Utilizing game theory protects against several real attacks. We model the interaction between a proposer and leaders or validators as an attacker-defender game. This way the defenders will work hard to maximize the utility that each can gain as a reward for excellent work and avoid the punishment (cost) that might incur due to misbehaving or not obeying the protocol. Our theoretical game approach can protect against the following attacks:

Faulty or Lazy Validation-Leader: This attack happens when a validation-leader colludes with its corresponding malicious proposing node. It could result in many problems such as utilizing the minimum number of validators or colluding with other malicious nodes as validators. Another type of this attack is the lazy validation-leading, in which the validation-leader does not execute the protocol or does not obey its requirements. For example, it is possible for a validation-leader node to produce an assignment that is not truly random. Utilizing the reward and punishment payoffs provided by the proposed game mitigates the incentives of such an attack.

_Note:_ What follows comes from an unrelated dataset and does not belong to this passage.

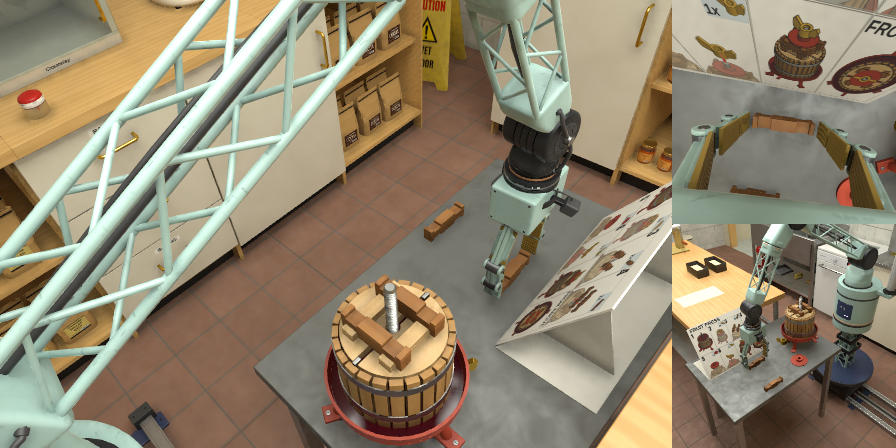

Block Withholding Attack. Rosenfeld [18]: In this attack, a dishonest validator does not participate in the validation process or does not reveal the result of the verification in favor of a malicious proposing node. The reward and punishment provided by our game incentivize the validators to avoid this attack.

4.3 Randomness and Game Theory

The main attack that we are defending against is the adversary proposer (malicious proposed block). This attack happens when a proposing node maliciously proposes an invalid new block. This attack occurs for various incentives; double spending is one of them. Integrating random and anonymous validators’ selection with a game theoretical model contributes substantially in mitigating this attack. This is because a malicious proposer does not know the nodes that will validate its proposed block, which makes it hard to corrupt or bribe them to agree on its invalid block. Additionally, the punishment enforced by the game model could alleviate the attack motives.

5 Conclusion and Future Work

We have proposed a new true decentralized consensus protocol utilizing game theory and randomness. Our protocol randomly employs a different set of different size of validators each time a new block is proposed to protect against several real attacks mounted by powerful adversaries. Additionally, our protocol enjoys the feature offered by game theory to reward honest adhered parties and punish malicious ones.

This work, however, is in progress and has a few open problems. First, the probability \(\mu \) that player x is of type malicious is static. To overcome this, \(\mu \) can be determined dynamically, where the defenders y and z update their beliefs about \(\mu \) at every stage of the game. Second, the proposers-leaders mapping guarantees the anonymous mapping only for one round of proposing. In other words, when a proposer proposes a block for the second time, its leaders’ identities are revealed. This protocol was originally designed for a products’ supply chain [1] where each node authenticates the product and proposes a block for it only once. Nevertheless, our protocol is suitable for many other blockchain applications, and we plan to make the proposers-leaders mapping dynamic in a way that preserves the anonymity. Third, the detailed evaluation of the protocol’s safety and liveness nor the efficiency compared with other consensus protocols such as Ouroboros [11] are not presented in this paper.